Boyle and Bergen, however, involved allegations of
professional negligence which aggravated the compensable injury
being treated. The present case is different. Plaintiff alleges
that Dr. DePietro failed to diagnose a cancerous tumor not
related to the industrial injury and otherwise not compensable.
We are persuaded, nevertheless, that if Dr. DePietro, in failing
to diagnose the cancerous tumor during his treatment of Hawksby's
compensable injury, deviated from a standard of care, any
additional harm as a consequence of that deviation constitutes a
risk incidental to Hawksby's employment and would be compensable
under the workers' compensation statute. Cf. Livingstone v.
Abraham & Straus, Inc.,
111 N.J. 89 (1988) (store employee
injured while walking in mall parking lot not owned by employer);
Thornton v. Chamberlain Mfg. Corp.,
62 N.J. 235, 242 (1973)
(injuries sustained by petitioner as a result of assault by
former co-employee, occurring nine days after petitioner
terminated his employment, were compensable because they "were
caused in every realistic sense by petitioner's exposure at
work."); Howard v.

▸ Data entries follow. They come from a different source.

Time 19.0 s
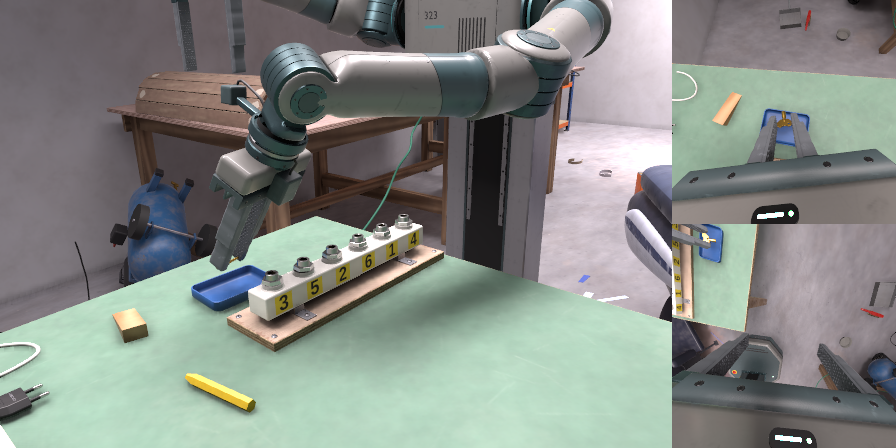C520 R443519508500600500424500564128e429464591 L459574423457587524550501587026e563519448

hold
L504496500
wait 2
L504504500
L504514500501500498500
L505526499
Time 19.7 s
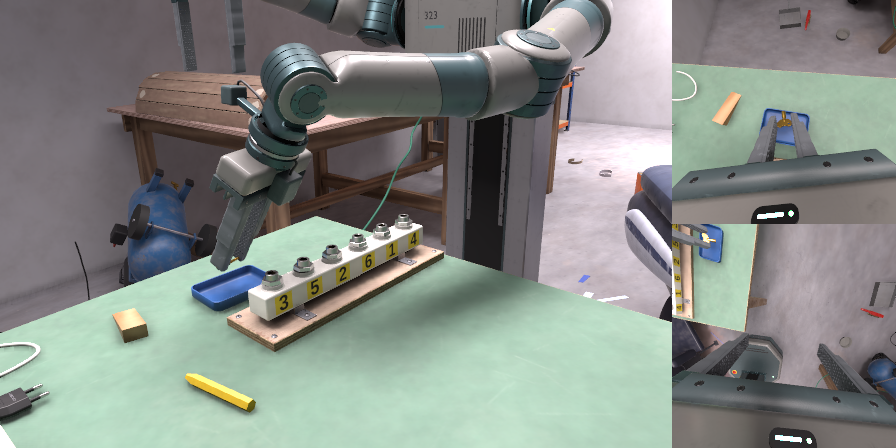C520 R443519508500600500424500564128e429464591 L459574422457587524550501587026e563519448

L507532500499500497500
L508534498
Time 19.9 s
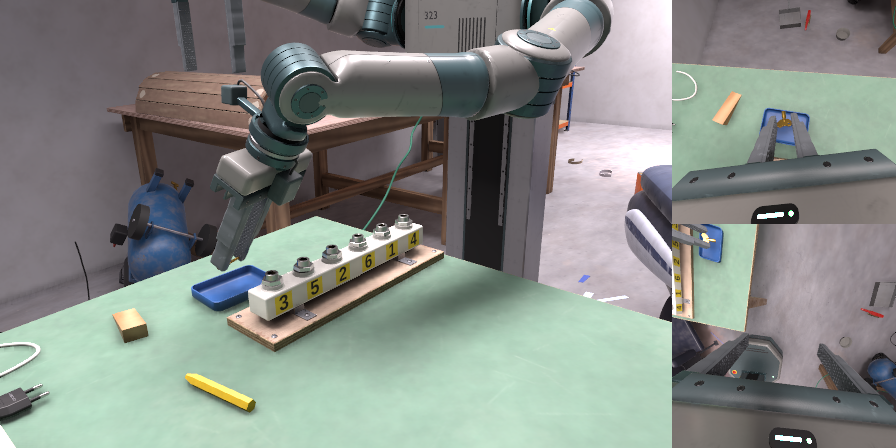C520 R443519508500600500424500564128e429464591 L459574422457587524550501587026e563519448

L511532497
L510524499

Harwood's Restaurant Co.,
25 N.J. 72 (1957)
(assault of employee by a co-employee at the employment site is a
risk associated with the employment and is compensable);
Prettyman v. State,
298 N.J. Super. 580 (App. Div. 1997) (under
"but for" test, petitioner's depression, high blood pressure and
post traumatic stress disorder as a result of hostile aggressive
interrogation by State Police detectives were compensable because
the event arose out of work-connected duties).
Unlike the case where a physician aggravates the injury
being treated, however, here the compensability of DePietro's
alleged diagnostic failure would depend on concepts of fault,
i.e., if Dr. DePietro did not deviate from a standard of care,
then neither he nor the New York Times is responsible, in tort or
under the compensation statute, for the progression of the cancer
because Hawksby would not have suffered harm from DePietro's
treatment. Fault, however, is a concept foreign to the
principles on which workers' compensation is founded.
Another potential anomaly involves the measurement of
recovery. Although the record is sparse, it is likely that
plaintiff's "injury" due to Dr. DePietro's alleged negligent
diagnosis is an enhanced risk of recurrence of the cancer as in
Evers v. Dollinger,
95 N.J. 399 (1984). See Scafidi v. Seiler,
119 N.J. 93 (1990). It may be difficult and awkward to apply
concepts of permanent injury central to the workers' compensation
scheme to injury measured by enhanced risk of recurrence. See
N.J.S.A. 34:15-12.
Because of these anomalies, plaintiff's argument that this
case is outside the bar of N.J.S.A. 34:15-8 has some appeal. We
have determined, however, to reject the argument.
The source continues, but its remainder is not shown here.